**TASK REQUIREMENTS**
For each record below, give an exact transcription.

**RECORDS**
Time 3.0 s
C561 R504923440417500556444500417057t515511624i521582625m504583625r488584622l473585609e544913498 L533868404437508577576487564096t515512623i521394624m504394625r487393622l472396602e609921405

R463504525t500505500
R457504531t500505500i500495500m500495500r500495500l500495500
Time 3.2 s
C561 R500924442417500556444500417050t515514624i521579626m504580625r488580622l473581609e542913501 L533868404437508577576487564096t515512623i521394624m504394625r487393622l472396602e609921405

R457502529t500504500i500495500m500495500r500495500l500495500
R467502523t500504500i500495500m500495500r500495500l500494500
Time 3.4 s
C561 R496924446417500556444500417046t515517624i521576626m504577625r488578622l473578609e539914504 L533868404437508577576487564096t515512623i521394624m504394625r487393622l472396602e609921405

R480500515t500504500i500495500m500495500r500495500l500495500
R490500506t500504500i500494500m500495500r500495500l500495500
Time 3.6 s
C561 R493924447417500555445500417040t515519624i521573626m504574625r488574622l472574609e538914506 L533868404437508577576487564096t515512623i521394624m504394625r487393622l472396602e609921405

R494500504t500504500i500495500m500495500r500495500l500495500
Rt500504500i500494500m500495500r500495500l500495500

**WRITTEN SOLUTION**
Time 3.0 s
C561 R504923440417500556444500417057t515511624i521582625m504583625r488584622l473585609e544913498 L533868404437508577576487564096t515512623i521394624m504394625r487393622l472396602e609921405

R463504525t500505500
R457504531t500505500i500495500m500495500r500495500l500495500
Time 3.2 s
C561 R500924442417500556444500417050t515514624i521579626m504580625r488580622l473581609e542913501 L533868404437508577576487564096t515512623i521394624m504394625r487393622l472396602e609921405

R457502529t500504500i500495500m500495500r500495500l500495500
R467502523t500504500i500495500m500495500r500495500l500494500
Time 3.4 s
C561 R496924446417500556444500417046t515517624i521576626m504577625r488578622l473578609e539914504 L533868404437508577576487564096t515512623i521394624m504394625r487393622l472396602e609921405

R480500515t500504500i500495500m500495500r500495500l500495500
R490500506t500504500i500494500m500495500r500495500l500495500
Time 3.6 s
C561 R493924447417500555445500417040t515519624i521573626m504574625r488574622l472574609e538914506 L533868404437508577576487564096t515512623i521394624m504394625r487393622l472396602e609921405

R494500504t500504500i500495500m500495500r500495500l500495500
Rt500504500i500494500m500495500r500495500l500495500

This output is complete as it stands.